Re: memory-mapped files in Squid from Kevin Littlejohn on 1999-01-29 (squid-dev)

From: Kevin Littlejohn <darius@dont-contact.us>
Date: Sat, 30 Jan 1999 01:39:38 +1100

>>> Henrik Nordstrom wrote
> Oskar Pearson wrote:
>
> > If I understand this correctly, the major advantage of a fifo buffer is
> > that there is almost no fragmentation... right?
>
> That is one of the advantages, but there are more.
>
> * Almost no fragmentation
> * Writes can be optimized to use as few I/O ops as possible, even
> crossing object boundaries.
> * I/O can be fully elevator optimized to minimize seek times. No random
> seeking.

I'm not sure how you achieve this - given the request pattern is random?
Unless you're planning on collating requests and serving multiples. I
had thought any sane fs would keep that in mind when seeking somewhere,
but the implementation of this in such a way as to not starve any given request
is interesting. No random seeking is a bold claim, any which way.

(Incidentally, sfs has been built with 'elevator' writes in mind - I thought
about it, and decided that you're always going to do less writes than
reads, so simply picking one block out of any blocks between you and the
block to read, and committing that on the way, is valid.
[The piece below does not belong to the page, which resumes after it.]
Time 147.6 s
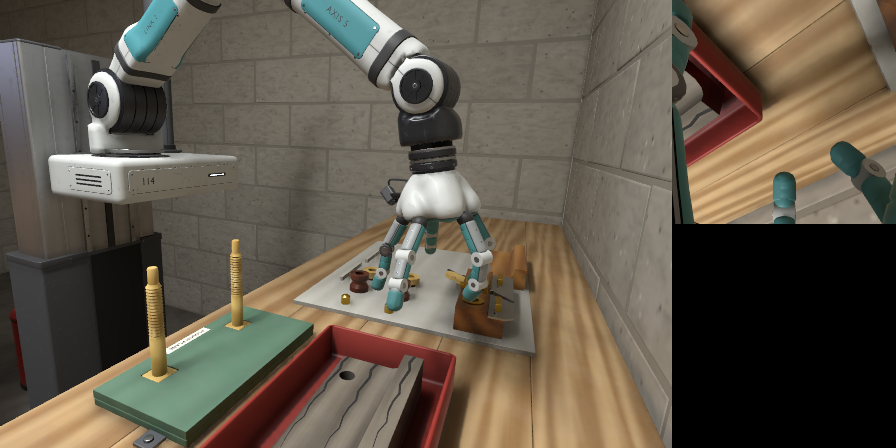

Could conceivably
lead to maxing out the fs cache, but that's addressable fairly easily.
Read seeks are not optimised at all - the idea is simply to service each
request as immediately as possible. Chains of requests can be dropped
onto the service queue, so if you want a whole bunch of blocks from a
given file, you can sorta encourage the drive service thread to read them all
at once, or at least one after the other.

> * No or minimal filesystem overhead. A extremely simple layout of the
> store can be used.
> * No, or very small block sizes, giving a higher disk size utilization
> per stored object.

But if you're serving random objects, you still have to hold an index of
location somewhere. That index rises in size with the smaller block sizes.
Not a killer, but worth bearing in mind.
(Where, on a cyclic fs, do you store static information, btw? ;)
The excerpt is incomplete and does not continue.